Electrode for enhancing mass transfer, and use of electrode

Abstract

An electrode for enhancing mass transfer, and a use of the electrode. The electrode consists of a diamond-shaped nickel mesh layer (1), a nickel foam layer (2), and a nickel wire mesh layer (3) which are sequentially arranged. The electrode for enhancing mass transfer is applied to a reactor containing an ion exchange membrane, and the electrode for enhancing mass transfer is disposed between an integrated membrane electrode and an anode end plate; and the nickel wire mesh layer (3) is in contact with the integrated membrane electrode, and the diamond-shaped nickel mesh layer (1) is in contact with the anode end plate. The electrode can enhance a mass transfer effect in a liquid-phase dilute substance electrolysis process, improve substrate conversion rate, improve product yield and Faradaic efficiency, and reduce energy consumption in water electrolysis for hydrogen production coupled with organics oxidation.

Description

An electrode for enhancing mass transfer and its application Technical Field

[0001] This invention belongs to the field of electrocatalytic conversion, specifically relating to an electrode that enhances mass transfer and its application. Background Technology

[0002] In electrochemical reactions, the substrate needs to be transferred from the bulk electrolyte to the electrode surface. Then, the substrate adsorbs onto the electrode while electron transfer converts the reactants into products. Finally, the products desorb from the electrode and diffuse back into the bulk electrolyte. The electrolysis process includes mass transfer and charge transfer at the electrode interface. As the polarization potential increases, the reactants are immediately converted upon reaching the electrode surface, and the reactant concentration at the electrode surface approaches zero. Mass transfer then becomes the rate-determining step. Therefore, enhancing the mass transfer process is an effective method to increase the electrolysis reaction rate.

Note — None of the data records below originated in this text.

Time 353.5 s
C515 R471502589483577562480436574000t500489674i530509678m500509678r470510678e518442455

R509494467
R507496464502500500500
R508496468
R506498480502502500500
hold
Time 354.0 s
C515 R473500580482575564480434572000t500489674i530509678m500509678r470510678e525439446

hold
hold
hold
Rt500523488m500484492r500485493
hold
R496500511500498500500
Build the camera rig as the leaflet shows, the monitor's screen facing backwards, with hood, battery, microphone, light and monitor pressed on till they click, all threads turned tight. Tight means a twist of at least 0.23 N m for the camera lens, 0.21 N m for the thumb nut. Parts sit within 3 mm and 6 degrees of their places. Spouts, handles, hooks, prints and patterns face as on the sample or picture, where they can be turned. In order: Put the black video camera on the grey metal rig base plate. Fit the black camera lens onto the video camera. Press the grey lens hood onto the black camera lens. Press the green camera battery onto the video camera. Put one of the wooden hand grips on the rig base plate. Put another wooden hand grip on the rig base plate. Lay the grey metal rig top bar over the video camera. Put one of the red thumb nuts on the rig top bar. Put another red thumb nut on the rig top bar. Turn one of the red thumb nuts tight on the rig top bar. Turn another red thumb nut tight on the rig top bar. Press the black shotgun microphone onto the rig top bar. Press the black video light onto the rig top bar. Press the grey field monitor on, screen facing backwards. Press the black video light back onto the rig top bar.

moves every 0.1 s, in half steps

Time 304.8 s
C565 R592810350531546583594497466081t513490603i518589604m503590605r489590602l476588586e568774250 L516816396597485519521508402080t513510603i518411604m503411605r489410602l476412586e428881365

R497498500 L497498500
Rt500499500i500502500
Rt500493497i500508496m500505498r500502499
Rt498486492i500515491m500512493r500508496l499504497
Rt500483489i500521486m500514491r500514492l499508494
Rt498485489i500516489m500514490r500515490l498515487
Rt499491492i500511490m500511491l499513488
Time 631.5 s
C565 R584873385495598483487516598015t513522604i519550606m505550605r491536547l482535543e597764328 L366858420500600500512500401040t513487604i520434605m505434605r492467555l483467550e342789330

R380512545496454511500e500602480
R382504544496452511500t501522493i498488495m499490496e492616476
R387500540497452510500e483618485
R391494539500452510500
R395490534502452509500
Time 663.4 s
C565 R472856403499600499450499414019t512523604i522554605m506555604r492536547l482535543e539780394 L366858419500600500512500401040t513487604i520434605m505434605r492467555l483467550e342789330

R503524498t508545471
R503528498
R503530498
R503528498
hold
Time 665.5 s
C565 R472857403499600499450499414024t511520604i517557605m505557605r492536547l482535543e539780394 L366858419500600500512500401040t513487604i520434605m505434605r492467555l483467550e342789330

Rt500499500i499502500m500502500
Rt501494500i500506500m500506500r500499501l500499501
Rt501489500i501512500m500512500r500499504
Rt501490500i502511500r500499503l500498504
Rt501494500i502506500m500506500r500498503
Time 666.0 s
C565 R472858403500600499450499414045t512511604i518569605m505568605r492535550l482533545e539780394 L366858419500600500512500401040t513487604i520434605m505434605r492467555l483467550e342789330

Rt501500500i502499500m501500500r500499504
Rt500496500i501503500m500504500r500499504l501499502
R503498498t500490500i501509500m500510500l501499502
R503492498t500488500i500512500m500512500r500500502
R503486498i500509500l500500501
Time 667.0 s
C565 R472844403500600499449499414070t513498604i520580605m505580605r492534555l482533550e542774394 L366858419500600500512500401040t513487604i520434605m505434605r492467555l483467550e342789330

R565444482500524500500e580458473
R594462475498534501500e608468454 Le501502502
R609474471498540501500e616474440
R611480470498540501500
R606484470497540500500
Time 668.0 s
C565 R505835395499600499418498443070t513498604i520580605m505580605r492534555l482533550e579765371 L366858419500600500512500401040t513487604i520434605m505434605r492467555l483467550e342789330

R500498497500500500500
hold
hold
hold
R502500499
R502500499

[0003] Most organic electro-oxidation processes are liquid-phase dilute substance conversion processes, and current research largely focuses on catalyst development, which exhibits good catalytic effects; however, existing electrolysis systems face significant challenges in industrial applications. In catalyst development research, catalyst evaluation is generally conducted in batch reactors. Batch reactors typically use external forced stirring to rapidly bring reactants from the bulk electrolyte to the electrode surface, enhancing mass transfer and mitigating, to some extent, the problem of low reactivity caused by limited mass transfer. In contrast, in flow electrochemical reactors, the electrolyte flow tends to be laminar, with almost no radial flow, weak convective mass transfer, reduced electrochemical reaction rates, and the generation of side reactions.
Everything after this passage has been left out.